O ataque do Ministério da Defesa às eleições
É inconstitucional a pretensão da Defesa de fiscalizar eleições. Na Presidência, Bolsonaro causa mais danos àsFA do que quando ameaçava colocar bombas em quartéis
O que o presidente Jair Bolsonaro vem fazendo com o Ministério da Defesa é de enorme gravidade, a exigir imediata contenção. Além de afrontar as regras eleitorais, está em curso uma explícita subversão da ordem constitucional.
A configuração do Estado Democrático de Direito está desenhada para que as Forças Armadas estejam submetidas ao poder civil. É precisamente esse o papel institucional do Ministério da Defesa: assegurar que a condução política dos assuntos militares e da defesa esteja plenamente integrada à administração geral do Estado. No entanto, o presidente Jair Bolsonaro vem fazendo o exato contrário. Está usando o poder civil para tentar desvirtuar o bom funcionamento das Forças Armadas.
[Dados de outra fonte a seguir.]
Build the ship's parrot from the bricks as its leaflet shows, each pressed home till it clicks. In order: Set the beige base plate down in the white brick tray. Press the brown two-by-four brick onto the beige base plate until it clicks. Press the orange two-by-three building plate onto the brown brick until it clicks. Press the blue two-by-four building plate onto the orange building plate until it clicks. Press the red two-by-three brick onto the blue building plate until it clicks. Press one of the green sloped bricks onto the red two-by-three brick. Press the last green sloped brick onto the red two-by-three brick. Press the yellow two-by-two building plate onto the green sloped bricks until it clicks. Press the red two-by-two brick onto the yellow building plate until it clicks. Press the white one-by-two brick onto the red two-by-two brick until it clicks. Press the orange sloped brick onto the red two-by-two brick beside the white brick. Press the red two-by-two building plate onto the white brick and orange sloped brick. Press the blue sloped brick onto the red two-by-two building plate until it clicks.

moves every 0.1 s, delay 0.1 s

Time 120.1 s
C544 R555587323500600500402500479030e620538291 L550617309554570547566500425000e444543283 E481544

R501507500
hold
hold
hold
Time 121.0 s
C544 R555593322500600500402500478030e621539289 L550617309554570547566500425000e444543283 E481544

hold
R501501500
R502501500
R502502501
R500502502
Eis a loucura bolsonarista. Em vez de ser elemento de tranquilidade institucional, assegurando e confirmando o funcionamento constitucional das Forças Armadas, o Ministério da Defesa do governo Bolsonaro tem sido a fonte de tensões e embates com a Justiça Eleitoral. Sob o pretexto de ter sido convidado a integrar a Comissão de Transparência das Eleições do Tribunal Superior Eleitoral (TSE), o órgão da administração federal relativo aos militares atribuiu a si mesmo o papel de revisor das eleições. Tal pretensão é rigorosamente inconstitucional.
Para piorar, como essa atribuição faz parte da campanha bolsonarista contra a confiança nas urnas eletrônicas, o Ministério da Defesa vem executando a inconstitucional tarefa de maneira espalhafatosa, confrontando publicamente o TSE. Essa atuação em nada se assemelha à usual contribuição abnegada e silenciosa das Forças Armadas em diversas áreas de interesse público, como emergências de defesa civil, proteção ambiental e campanhas de vacinação. Ou seja, além de executar uma tarefa que não lhe cabe, atentando contra a Constituição, o Ministério da Defesa do governo Bolsonaro envolve publicamente o bom nome das Forças Armadas nessas manobras.
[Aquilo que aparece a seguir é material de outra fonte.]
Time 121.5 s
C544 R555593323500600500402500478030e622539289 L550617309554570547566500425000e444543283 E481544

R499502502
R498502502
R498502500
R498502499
Ao imiscuir-se no processo eleitoral, o Ministério da Defesa erra de duas formas graves. Em primeiro lugar, trata-se de um órgão da administração federal e, por óbvio, as eleições não são matéria de competência do Poder Executivo. Não é papel da administração federal questionar a legislação eleitoral, revisar as eleições e, menos ainda, rivalizar com a Justiça Eleitoral.
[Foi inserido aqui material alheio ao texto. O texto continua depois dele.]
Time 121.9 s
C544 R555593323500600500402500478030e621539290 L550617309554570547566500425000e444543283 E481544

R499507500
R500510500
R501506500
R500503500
O segundo erro é ainda mais grave. Ao envolver-se em tema eleitoral, o Ministério da Defesa transmite a ideia de que as Forças Armadas têm a pretensão de interferir nas eleições. Essa mensagem é perigosíssima e desperta preocupação em todos. Esse tipo de interferência não tem lugar em um regime democrático. Não é assim que dispõe a Constituição. Não é assim que funcionou até aqui. Uma vez que o presidente Jair Bolsonaro e o seu Ministério da Defesa vêm tentando inconstitucionalmente envolver as Forças Armadas em questões eleitorais – ação que constitui crime de responsabilidade (art. 7.º, incisos 4 e 7, da Lei 1.079/1950) –, é dever dos três comandantes das Forças Armadas reiterarem seu compromisso com a Constituição, bem como sua distância em relação às tramoias inconstitucionais daquele que, quando esteve no Exército, ameaçava colocar bomba nos quartéis. O perigo agora é imensamente maior.
Essa movimentação do Ministério da Defesa deve despertar também a atenção do Ministério Público. É preciso, assim manda a Constituição, defender a ordem jurídica e o regime democrático. Não cabe apatia perante tão grave ameaça.